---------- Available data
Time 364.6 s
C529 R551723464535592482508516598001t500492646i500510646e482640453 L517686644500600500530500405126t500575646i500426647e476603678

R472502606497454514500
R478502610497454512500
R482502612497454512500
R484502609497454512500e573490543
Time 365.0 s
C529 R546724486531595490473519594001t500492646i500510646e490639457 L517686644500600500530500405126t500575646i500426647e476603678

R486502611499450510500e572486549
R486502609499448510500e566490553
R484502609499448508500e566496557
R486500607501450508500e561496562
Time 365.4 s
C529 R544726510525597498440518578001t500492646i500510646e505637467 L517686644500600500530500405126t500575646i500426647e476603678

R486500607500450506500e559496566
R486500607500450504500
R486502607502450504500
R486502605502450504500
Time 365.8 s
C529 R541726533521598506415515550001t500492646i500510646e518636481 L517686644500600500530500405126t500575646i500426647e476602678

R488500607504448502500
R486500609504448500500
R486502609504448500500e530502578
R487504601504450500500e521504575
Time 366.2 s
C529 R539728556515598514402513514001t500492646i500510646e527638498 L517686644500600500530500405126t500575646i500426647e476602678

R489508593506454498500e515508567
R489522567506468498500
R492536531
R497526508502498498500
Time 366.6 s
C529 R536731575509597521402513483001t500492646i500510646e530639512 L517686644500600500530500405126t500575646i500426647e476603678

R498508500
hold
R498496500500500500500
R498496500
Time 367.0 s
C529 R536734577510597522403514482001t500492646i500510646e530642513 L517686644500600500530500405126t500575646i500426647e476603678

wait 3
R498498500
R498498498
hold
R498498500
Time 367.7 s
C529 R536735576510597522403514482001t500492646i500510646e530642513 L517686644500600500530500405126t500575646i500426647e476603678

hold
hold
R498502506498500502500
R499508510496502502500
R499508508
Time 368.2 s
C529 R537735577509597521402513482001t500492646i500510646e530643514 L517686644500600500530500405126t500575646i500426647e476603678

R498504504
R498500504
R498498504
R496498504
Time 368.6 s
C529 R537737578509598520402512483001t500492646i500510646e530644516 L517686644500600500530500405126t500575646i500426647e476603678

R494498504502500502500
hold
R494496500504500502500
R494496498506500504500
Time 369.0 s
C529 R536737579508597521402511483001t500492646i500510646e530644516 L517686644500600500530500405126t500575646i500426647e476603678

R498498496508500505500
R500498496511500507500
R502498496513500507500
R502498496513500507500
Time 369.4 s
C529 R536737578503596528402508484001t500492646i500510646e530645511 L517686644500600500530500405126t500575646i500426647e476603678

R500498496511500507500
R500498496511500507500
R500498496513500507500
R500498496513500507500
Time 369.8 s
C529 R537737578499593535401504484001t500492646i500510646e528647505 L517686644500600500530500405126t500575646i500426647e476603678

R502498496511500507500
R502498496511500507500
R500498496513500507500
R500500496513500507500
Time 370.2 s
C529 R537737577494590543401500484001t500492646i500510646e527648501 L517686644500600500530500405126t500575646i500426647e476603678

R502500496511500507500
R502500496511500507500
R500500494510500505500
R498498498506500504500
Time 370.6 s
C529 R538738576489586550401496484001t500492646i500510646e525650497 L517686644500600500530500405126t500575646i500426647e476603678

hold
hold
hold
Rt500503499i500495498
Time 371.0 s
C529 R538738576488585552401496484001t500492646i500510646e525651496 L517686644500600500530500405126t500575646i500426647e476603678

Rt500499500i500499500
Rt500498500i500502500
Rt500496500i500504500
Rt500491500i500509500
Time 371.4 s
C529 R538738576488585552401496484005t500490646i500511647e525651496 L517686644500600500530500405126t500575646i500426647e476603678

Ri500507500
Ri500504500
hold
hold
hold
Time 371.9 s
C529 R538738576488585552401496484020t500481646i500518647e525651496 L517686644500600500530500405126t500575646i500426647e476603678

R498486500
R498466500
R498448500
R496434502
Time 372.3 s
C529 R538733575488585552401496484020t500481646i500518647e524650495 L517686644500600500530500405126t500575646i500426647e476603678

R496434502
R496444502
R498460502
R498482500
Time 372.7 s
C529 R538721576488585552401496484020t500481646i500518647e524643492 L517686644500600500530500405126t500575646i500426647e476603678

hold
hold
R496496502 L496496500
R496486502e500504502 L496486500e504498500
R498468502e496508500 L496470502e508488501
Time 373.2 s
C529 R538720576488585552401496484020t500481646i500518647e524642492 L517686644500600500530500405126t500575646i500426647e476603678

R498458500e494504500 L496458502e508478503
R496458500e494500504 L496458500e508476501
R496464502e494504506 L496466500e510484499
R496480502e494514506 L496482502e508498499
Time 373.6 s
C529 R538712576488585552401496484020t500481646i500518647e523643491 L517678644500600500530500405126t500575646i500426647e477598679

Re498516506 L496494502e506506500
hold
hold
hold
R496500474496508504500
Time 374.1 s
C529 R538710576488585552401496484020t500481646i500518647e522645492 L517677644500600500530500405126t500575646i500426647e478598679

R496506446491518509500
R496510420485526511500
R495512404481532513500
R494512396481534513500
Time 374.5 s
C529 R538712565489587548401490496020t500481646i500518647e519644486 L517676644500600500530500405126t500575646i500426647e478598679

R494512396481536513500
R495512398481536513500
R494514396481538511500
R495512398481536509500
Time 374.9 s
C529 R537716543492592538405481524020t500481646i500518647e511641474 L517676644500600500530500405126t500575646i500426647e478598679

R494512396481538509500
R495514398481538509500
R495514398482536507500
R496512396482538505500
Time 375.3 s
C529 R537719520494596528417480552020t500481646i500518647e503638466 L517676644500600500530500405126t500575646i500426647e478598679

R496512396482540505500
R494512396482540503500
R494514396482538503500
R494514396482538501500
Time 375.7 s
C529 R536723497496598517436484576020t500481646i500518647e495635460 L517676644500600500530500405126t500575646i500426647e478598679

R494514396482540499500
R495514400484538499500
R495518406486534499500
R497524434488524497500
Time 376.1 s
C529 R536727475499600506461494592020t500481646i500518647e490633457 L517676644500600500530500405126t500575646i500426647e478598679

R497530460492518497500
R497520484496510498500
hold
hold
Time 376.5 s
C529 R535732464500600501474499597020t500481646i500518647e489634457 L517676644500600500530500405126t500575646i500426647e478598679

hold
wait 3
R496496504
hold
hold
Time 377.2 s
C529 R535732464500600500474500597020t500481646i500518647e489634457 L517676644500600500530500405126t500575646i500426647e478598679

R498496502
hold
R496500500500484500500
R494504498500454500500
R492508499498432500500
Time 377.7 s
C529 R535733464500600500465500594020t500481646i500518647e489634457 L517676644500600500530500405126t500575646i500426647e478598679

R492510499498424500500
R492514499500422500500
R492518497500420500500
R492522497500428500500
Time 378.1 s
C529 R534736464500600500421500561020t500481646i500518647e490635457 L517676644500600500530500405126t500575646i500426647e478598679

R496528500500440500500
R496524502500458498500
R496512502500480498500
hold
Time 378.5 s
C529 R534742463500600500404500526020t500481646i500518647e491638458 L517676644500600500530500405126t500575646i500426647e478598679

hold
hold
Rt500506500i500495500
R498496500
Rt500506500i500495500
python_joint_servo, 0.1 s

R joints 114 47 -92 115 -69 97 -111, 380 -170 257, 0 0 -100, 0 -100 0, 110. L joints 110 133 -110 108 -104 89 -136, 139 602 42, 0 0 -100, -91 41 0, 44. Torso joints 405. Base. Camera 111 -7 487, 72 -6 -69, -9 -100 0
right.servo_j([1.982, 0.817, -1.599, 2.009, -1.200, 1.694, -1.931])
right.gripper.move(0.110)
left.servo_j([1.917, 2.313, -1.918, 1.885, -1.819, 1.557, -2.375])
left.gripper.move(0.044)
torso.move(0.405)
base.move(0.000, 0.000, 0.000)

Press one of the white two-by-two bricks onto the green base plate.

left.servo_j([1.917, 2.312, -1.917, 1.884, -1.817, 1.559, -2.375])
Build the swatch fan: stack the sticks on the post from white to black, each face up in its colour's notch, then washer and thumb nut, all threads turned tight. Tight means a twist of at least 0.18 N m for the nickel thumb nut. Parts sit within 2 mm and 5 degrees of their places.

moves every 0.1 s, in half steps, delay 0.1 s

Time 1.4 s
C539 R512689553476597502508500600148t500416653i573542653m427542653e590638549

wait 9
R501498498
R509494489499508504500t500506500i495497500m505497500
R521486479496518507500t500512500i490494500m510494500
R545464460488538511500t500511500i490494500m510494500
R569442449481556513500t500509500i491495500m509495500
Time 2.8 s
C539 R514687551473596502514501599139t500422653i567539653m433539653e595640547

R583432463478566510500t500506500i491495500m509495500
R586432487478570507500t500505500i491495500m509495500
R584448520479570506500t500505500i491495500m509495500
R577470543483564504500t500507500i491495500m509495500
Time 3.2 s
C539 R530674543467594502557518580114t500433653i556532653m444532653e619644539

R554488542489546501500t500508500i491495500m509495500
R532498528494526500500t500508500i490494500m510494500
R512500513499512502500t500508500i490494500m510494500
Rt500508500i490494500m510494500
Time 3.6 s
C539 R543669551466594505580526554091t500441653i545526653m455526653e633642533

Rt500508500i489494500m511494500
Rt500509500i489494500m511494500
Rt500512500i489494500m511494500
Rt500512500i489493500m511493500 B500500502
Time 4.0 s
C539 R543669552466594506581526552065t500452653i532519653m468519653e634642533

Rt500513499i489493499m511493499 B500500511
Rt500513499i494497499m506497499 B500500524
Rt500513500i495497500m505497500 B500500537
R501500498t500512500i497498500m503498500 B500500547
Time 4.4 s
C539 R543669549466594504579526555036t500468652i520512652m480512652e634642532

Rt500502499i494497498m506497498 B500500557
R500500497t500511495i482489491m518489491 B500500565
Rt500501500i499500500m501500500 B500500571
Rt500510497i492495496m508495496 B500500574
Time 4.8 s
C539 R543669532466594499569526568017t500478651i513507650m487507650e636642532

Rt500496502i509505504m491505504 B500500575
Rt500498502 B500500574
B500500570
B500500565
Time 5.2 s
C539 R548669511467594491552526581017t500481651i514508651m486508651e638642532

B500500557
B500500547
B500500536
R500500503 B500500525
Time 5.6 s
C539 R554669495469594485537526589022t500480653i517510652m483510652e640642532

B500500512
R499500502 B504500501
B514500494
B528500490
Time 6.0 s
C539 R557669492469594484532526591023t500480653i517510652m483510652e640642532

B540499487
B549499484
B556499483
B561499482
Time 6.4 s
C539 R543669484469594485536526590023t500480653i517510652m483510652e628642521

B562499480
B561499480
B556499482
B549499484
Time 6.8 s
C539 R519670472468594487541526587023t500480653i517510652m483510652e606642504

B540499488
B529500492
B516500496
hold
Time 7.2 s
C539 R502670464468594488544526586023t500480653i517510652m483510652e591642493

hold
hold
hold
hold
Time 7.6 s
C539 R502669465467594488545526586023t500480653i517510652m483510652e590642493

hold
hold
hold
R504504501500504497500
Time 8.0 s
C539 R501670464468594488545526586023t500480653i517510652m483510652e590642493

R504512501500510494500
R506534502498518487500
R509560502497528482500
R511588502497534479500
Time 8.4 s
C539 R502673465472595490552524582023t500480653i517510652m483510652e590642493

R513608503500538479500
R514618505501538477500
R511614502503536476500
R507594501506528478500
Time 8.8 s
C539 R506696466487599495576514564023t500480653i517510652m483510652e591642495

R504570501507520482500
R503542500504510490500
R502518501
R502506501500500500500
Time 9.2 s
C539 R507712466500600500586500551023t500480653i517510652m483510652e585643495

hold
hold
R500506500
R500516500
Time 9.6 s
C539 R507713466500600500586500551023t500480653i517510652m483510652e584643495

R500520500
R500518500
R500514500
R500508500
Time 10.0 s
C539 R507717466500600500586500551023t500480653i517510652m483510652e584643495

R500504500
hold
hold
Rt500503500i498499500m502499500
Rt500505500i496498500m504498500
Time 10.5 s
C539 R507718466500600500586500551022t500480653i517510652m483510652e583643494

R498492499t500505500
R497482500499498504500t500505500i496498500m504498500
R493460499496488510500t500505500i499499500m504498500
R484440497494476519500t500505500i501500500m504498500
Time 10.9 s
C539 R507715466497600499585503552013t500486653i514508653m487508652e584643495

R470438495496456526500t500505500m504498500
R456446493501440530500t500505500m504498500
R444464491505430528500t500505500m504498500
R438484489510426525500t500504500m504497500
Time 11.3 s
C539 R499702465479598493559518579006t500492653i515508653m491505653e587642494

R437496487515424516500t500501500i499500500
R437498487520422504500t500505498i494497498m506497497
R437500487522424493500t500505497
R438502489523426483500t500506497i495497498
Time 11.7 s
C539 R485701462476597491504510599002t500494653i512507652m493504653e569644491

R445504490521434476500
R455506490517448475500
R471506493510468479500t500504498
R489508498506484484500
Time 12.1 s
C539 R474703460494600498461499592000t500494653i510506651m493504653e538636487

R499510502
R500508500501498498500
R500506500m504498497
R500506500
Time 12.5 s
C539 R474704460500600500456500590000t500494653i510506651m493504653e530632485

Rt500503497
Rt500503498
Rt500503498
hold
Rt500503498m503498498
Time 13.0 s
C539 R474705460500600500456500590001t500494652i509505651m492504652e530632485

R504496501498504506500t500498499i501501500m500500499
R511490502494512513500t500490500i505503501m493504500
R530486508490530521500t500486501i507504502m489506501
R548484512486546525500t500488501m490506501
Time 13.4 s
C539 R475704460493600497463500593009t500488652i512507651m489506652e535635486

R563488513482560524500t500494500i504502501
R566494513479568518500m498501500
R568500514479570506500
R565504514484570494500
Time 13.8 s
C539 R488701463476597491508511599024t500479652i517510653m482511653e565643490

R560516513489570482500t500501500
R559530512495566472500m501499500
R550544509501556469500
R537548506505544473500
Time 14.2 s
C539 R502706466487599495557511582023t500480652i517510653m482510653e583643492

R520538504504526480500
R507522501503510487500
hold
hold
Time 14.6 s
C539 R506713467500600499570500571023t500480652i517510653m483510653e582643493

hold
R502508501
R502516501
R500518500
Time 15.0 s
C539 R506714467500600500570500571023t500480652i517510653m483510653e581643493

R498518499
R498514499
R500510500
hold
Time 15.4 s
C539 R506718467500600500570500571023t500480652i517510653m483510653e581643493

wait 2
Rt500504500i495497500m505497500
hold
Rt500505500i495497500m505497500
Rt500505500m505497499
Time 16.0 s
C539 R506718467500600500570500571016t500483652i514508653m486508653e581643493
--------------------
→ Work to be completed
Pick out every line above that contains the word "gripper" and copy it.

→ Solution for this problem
right.gripper.move(0.110)
left.gripper.move(0.044)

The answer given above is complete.